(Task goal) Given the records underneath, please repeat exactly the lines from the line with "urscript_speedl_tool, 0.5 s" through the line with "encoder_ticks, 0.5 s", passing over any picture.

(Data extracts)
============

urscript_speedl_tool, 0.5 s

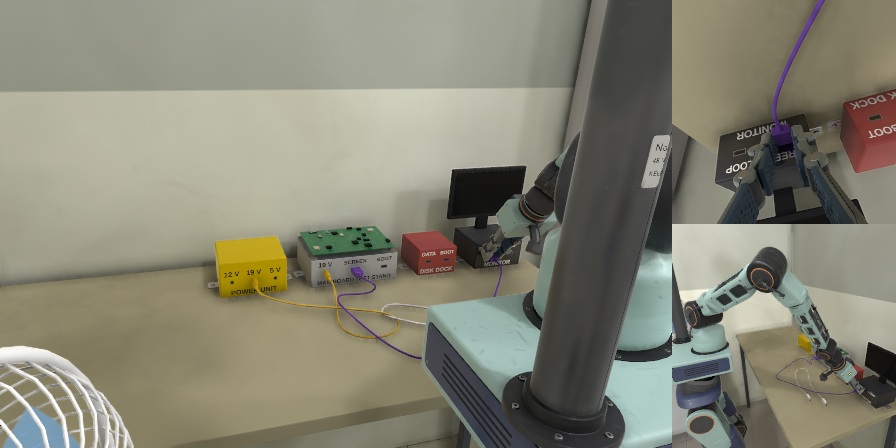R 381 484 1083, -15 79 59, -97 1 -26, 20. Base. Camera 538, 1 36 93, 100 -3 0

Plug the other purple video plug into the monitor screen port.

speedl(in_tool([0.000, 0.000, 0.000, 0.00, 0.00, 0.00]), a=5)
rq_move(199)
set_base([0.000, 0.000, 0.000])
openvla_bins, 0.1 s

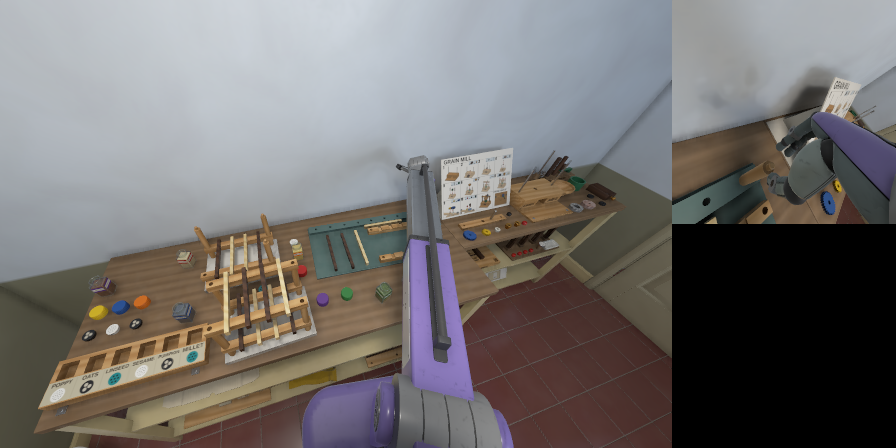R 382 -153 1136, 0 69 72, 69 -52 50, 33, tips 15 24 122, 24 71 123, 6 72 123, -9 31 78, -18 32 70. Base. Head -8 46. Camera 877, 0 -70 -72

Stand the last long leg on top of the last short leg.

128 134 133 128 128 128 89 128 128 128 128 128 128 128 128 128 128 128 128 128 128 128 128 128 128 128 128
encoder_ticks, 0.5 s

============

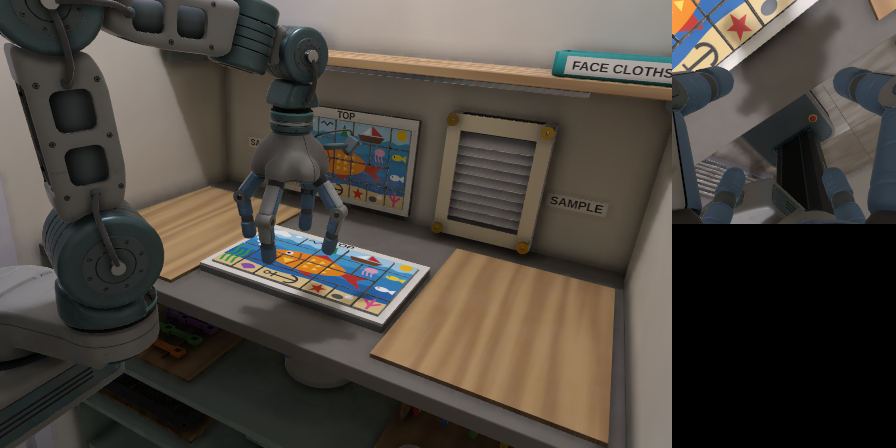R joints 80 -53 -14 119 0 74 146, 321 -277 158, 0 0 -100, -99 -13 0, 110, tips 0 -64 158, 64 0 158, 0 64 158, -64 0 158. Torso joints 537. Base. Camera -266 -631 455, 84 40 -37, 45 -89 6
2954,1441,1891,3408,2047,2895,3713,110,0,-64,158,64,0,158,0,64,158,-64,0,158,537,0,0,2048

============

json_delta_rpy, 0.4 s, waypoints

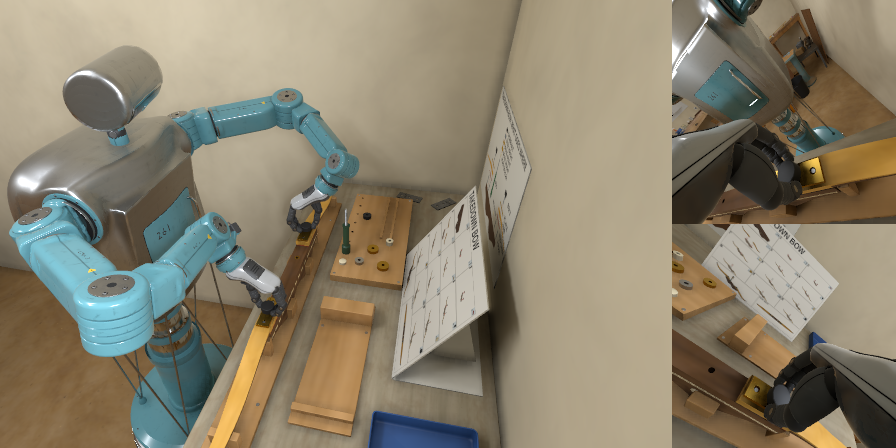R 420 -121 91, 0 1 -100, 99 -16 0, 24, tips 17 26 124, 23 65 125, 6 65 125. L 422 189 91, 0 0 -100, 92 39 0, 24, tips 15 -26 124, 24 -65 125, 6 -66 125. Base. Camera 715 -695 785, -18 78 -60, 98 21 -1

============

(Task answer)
urscript_speedl_tool, 0.5 s

R 381 484 1083, -15 79 59, -97 1 -26, 20. Base. Camera 538, 1 36 93, 100 -3 0

Plug the other purple video plug into the monitor screen port.

speedl(in_tool([0.000, 0.000, 0.000, 0.00, 0.00, 0.00]), a=5)
rq_move(199)
set_base([0.000, 0.000, 0.000])
openvla_bins, 0.1 s

R 382 -153 1136, 0 69 72, 69 -52 50, 33, tips 15 24 122, 24 71 123, 6 72 123, -9 31 78, -18 32 70. Base. Head -8 46. Camera 877, 0 -70 -72

Stand the last long leg on top of the last short leg.

128 134 133 128 128 128 89 128 128 128 128 128 128 128 128 128 128 128 128 128 128 128 128 128 128 128 128
encoder_ticks, 0.5 s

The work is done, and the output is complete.